I didn't turn around, instead using my hearing to calculate his footsteps, when he was directly behind me I turned and twisted toward the right, successfully dodging him and sprinting toward the trail, hoping to get away from him.
He swore lowly, "Come on!" he yelled, "I don't want to tase you!" I could hear him running.
I didn't slow as I rushed down the cramped trail, the beautiful demon close behind me.
I was halfway down when I tripped over a rock.
I hadn't seen it before, but there it was, right in the middle of my path. I fell on my knees first, skidding across the dirt on them before falling over to slam my head onto the trail so hard it felt as if my brain might have just crushed the front of my skull. My mouth jaw locked and then opened, allowing grit and soil to enter almost choke me. I did this dance three more times before finally tumbling to a stop. Dirt was intermingled with saliva, drying out my mouth and leaving it with a bitter taste. I moaned lowly.

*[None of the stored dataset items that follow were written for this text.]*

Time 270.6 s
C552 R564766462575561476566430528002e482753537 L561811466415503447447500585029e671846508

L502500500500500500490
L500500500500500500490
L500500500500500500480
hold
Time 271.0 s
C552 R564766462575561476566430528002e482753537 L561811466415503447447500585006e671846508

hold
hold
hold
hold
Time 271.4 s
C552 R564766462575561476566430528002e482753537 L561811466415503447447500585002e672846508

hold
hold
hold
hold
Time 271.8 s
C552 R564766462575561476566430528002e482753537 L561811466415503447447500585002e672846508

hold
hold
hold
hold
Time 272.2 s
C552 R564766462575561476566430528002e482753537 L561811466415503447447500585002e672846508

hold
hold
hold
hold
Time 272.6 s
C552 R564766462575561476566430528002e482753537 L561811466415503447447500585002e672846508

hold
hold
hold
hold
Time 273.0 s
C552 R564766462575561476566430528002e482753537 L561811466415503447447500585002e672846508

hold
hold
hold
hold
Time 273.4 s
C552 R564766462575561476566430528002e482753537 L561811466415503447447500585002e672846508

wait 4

The stranger leaned over me, his eyes were vacant and he looked disgusted by my crying, "At least I don't have to tase you." He picked me up and swung me easily over his shoulder.
I flitted in and out of consciousness as he carried me, losing it when he reached the bottom the trail and regaining it when we were back at the cabin.
It took me a moment to figure out where we were, when I saw the familiar jeep I snapped my head up, looking around, "Sky," I moaned softly, "Shay." Next to Shay's jeep was a big gray van.
We had stopped walking; I could hear alien heartbeats and familiar ones.
My father’s was closest.
"Daddy," I called, craning my neck to see him, his heartbeat he was right in front of me.
When I finally found him, his eyes were hard.
"Daddy, help me." He didn't respond to me, he was focused on the man next to him, who was tall, with intense blue eyes and thick black hair.
"Daddy." I repeated, confused, "What are you doing? They're going to take us to the camps! Daddy?"
"Shut her up." The man with black hair barked.
The person holding me sighed, "All right." he turned to me, his beauty meshed with coldness, and he lifted the butt to his Taser gun up and brought it down onto my temple, strongly.
The familiar pain came rushing back at me, and everything went black.